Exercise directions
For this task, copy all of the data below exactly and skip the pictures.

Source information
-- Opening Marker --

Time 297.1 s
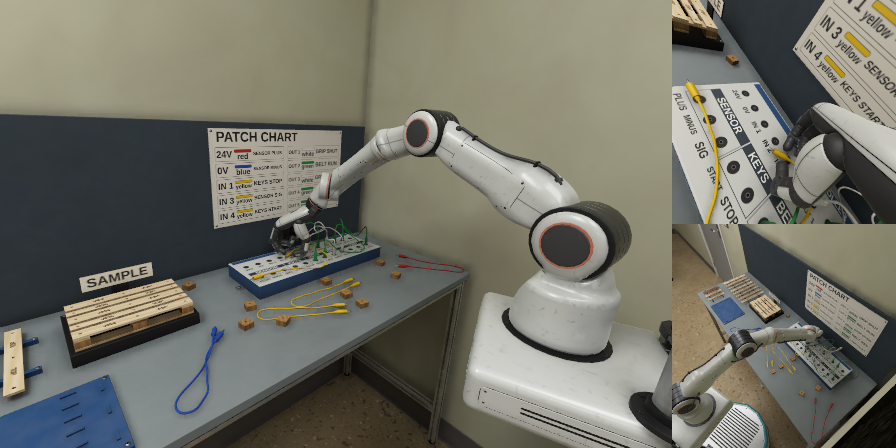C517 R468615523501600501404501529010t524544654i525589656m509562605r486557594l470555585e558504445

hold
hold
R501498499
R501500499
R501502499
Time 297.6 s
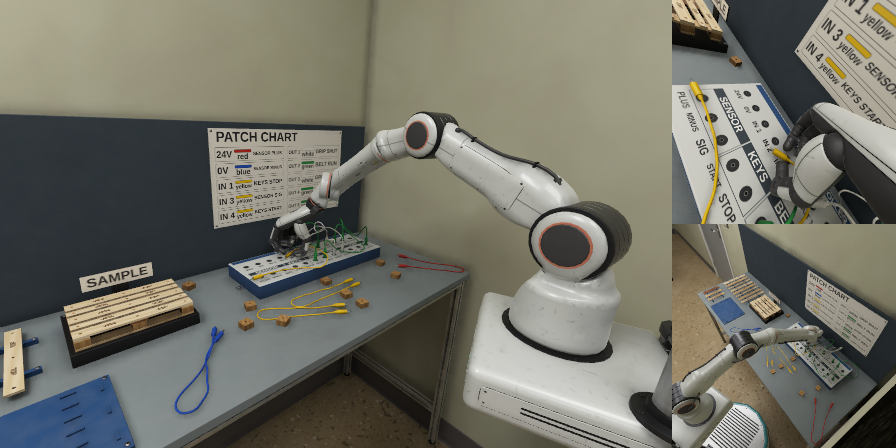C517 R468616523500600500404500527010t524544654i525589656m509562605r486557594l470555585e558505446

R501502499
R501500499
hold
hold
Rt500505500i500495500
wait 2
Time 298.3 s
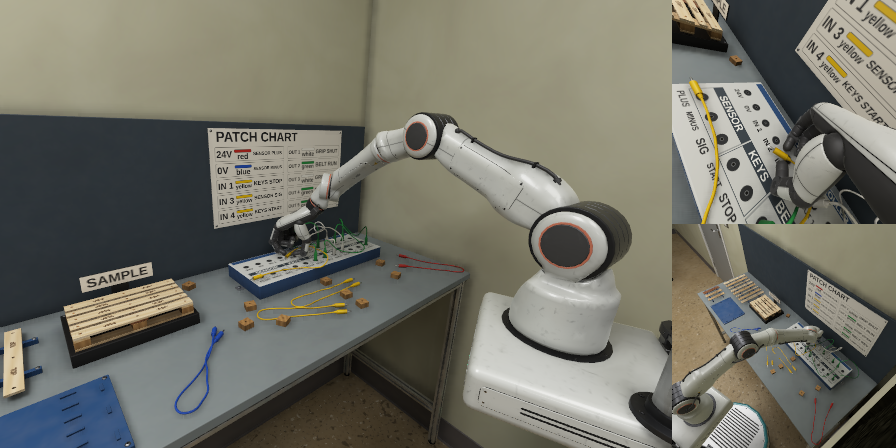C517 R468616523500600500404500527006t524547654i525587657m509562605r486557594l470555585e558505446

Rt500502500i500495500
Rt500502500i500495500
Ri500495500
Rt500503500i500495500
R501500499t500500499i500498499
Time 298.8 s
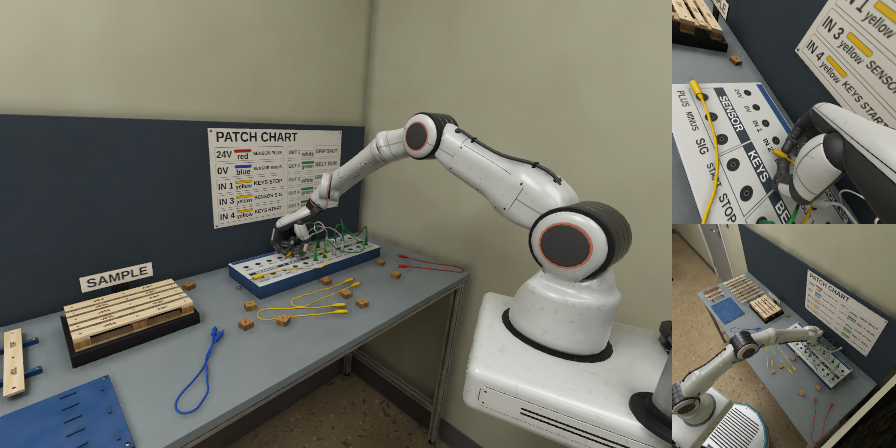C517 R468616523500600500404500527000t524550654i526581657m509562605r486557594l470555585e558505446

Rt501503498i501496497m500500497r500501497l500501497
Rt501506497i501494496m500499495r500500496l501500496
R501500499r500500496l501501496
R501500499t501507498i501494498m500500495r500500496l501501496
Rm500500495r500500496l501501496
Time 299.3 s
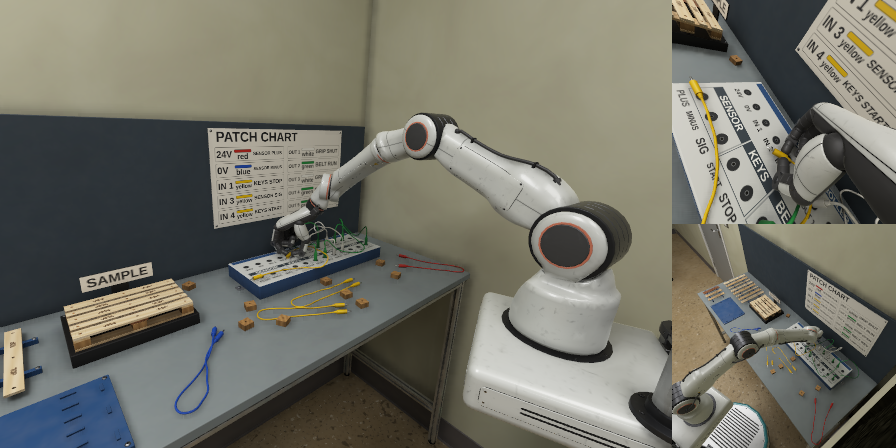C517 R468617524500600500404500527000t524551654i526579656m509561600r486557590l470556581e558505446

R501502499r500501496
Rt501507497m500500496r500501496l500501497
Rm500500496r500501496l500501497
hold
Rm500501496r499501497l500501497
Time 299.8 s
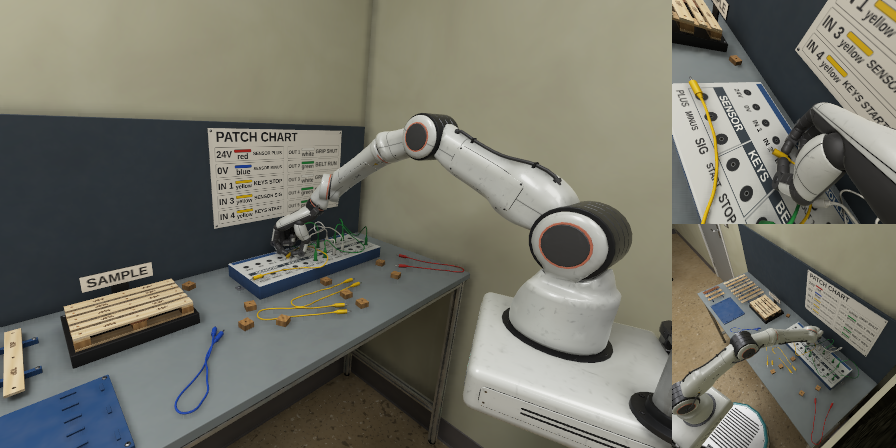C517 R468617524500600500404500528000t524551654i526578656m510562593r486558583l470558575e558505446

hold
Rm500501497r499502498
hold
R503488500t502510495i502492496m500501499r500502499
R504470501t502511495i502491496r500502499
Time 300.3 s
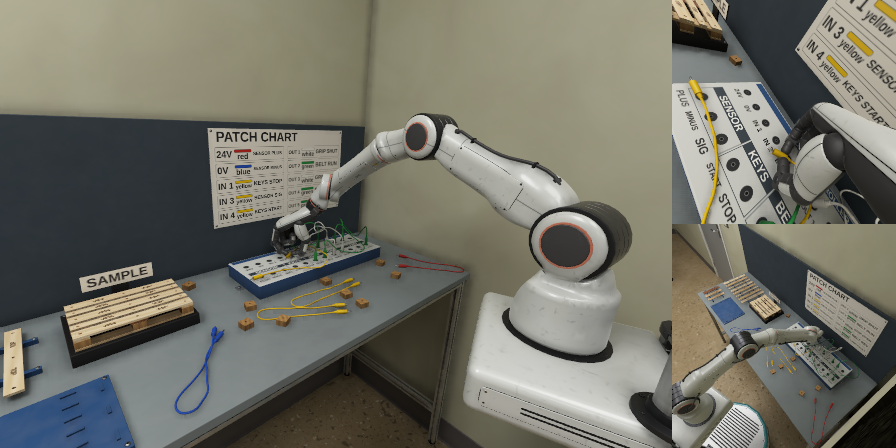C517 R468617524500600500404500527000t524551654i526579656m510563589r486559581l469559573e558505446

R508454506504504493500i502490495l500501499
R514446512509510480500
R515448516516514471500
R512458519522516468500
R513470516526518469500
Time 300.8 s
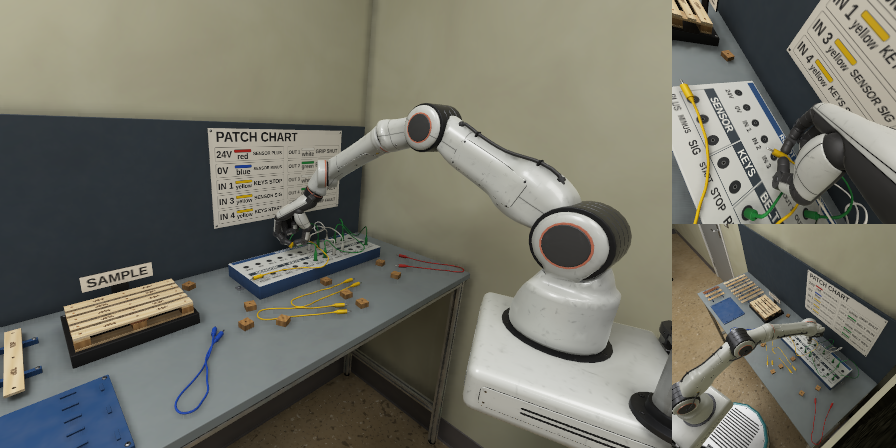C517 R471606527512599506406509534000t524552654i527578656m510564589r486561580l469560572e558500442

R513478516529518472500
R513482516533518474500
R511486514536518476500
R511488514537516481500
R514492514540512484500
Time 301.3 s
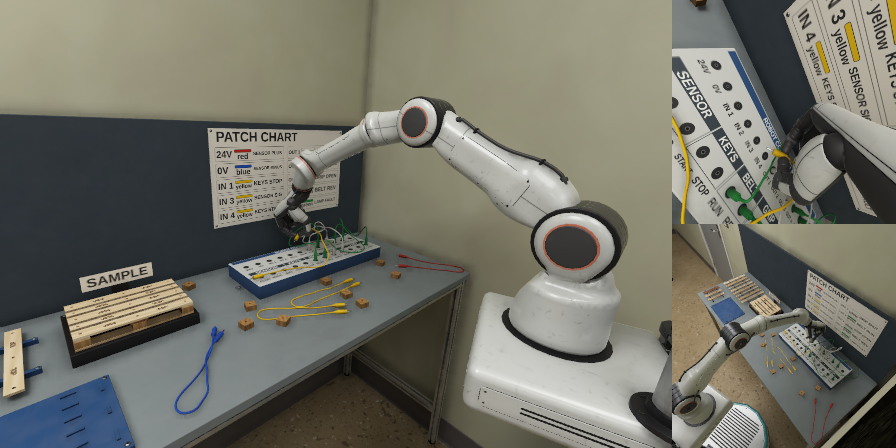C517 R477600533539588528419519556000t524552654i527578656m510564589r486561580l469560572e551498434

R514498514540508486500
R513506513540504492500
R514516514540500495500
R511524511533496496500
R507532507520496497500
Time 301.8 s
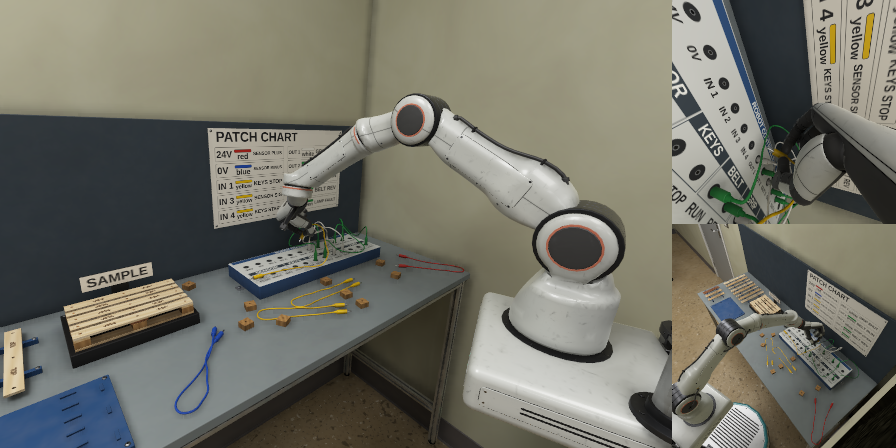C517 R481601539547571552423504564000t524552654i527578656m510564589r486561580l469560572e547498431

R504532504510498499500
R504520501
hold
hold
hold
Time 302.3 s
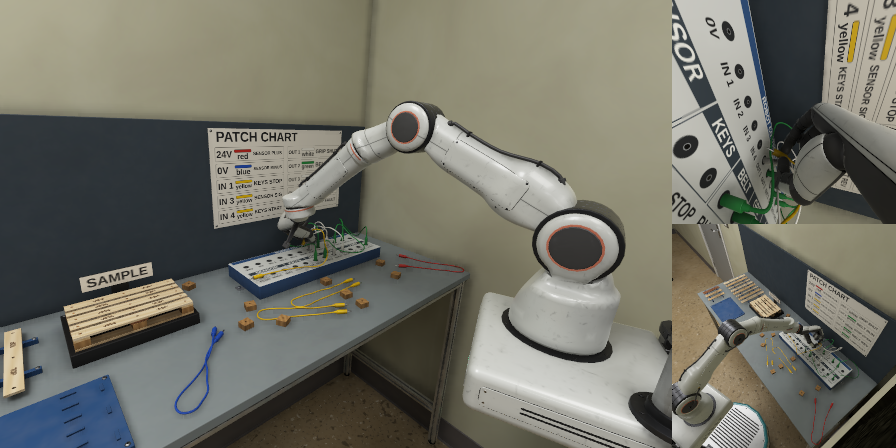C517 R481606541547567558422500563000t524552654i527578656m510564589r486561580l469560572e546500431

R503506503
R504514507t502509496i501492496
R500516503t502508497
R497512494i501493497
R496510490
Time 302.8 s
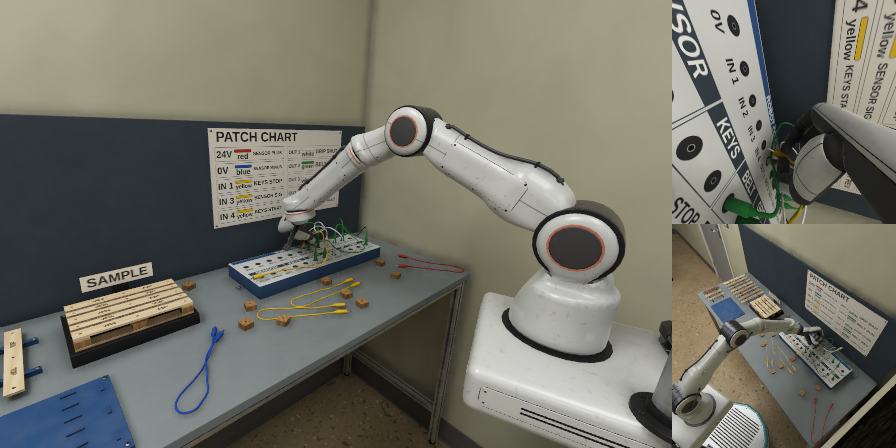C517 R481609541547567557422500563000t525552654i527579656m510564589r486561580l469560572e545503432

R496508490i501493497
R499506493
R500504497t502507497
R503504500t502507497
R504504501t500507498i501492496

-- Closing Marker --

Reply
Time 297.1 s
C517 R468615523501600501404501529010t524544654i525589656m509562605r486557594l470555585e558504445

hold
hold
R501498499
R501500499
R501502499
Time 297.6 s
C517 R468616523500600500404500527010t524544654i525589656m509562605r486557594l470555585e558505446

R501502499
R501500499
hold
hold
Rt500505500i500495500
wait 2
Time 298.3 s
C517 R468616523500600500404500527006t524547654i525587657m509562605r486557594l470555585e558505446

Rt500502500i500495500
Rt500502500i500495500
Ri500495500
Rt500503500i500495500
R501500499t500500499i500498499
Time 298.8 s
C517 R468616523500600500404500527000t524550654i526581657m509562605r486557594l470555585e558505446

Rt501503498i501496497m500500497r500501497l500501497
Rt501506497i501494496m500499495r500500496l501500496
R501500499r500500496l501501496
R501500499t501507498i501494498m500500495r500500496l501501496
Rm500500495r500500496l501501496
Time 299.3 s
C517 R468617524500600500404500527000t524551654i526579656m509561600r486557590l470556581e558505446

R501502499r500501496
Rt501507497m500500496r500501496l500501497
Rm500500496r500501496l500501497
hold
Rm500501496r499501497l500501497
Time 299.8 s
C517 R468617524500600500404500528000t524551654i526578656m510562593r486558583l470558575e558505446

hold
Rm500501497r499502498
hold
R503488500t502510495i502492496m500501499r500502499
R504470501t502511495i502491496r500502499
Time 300.3 s
C517 R468617524500600500404500527000t524551654i526579656m510563589r486559581l469559573e558505446

R508454506504504493500i502490495l500501499
R514446512509510480500
R515448516516514471500
R512458519522516468500
R513470516526518469500
Time 300.8 s
C517 R471606527512599506406509534000t524552654i527578656m510564589r486561580l469560572e558500442

R513478516529518472500
R513482516533518474500
R511486514536518476500
R511488514537516481500
R514492514540512484500
Time 301.3 s
C517 R477600533539588528419519556000t524552654i527578656m510564589r486561580l469560572e551498434

R514498514540508486500
R513506513540504492500
R514516514540500495500
R511524511533496496500
R507532507520496497500
Time 301.8 s
C517 R481601539547571552423504564000t524552654i527578656m510564589r486561580l469560572e547498431

R504532504510498499500
R504520501
hold
hold
hold
Time 302.3 s
C517 R481606541547567558422500563000t524552654i527578656m510564589r486561580l469560572e546500431

R503506503
R504514507t502509496i501492496
R500516503t502508497
R497512494i501493497
R496510490
Time 302.8 s
C517 R481609541547567557422500563000t525552654i527579656m510564589r486561580l469560572e545503432

R496508490i501493497
R499506493
R500504497t502507497
R503504500t502507497
R504504501t500507498i501492496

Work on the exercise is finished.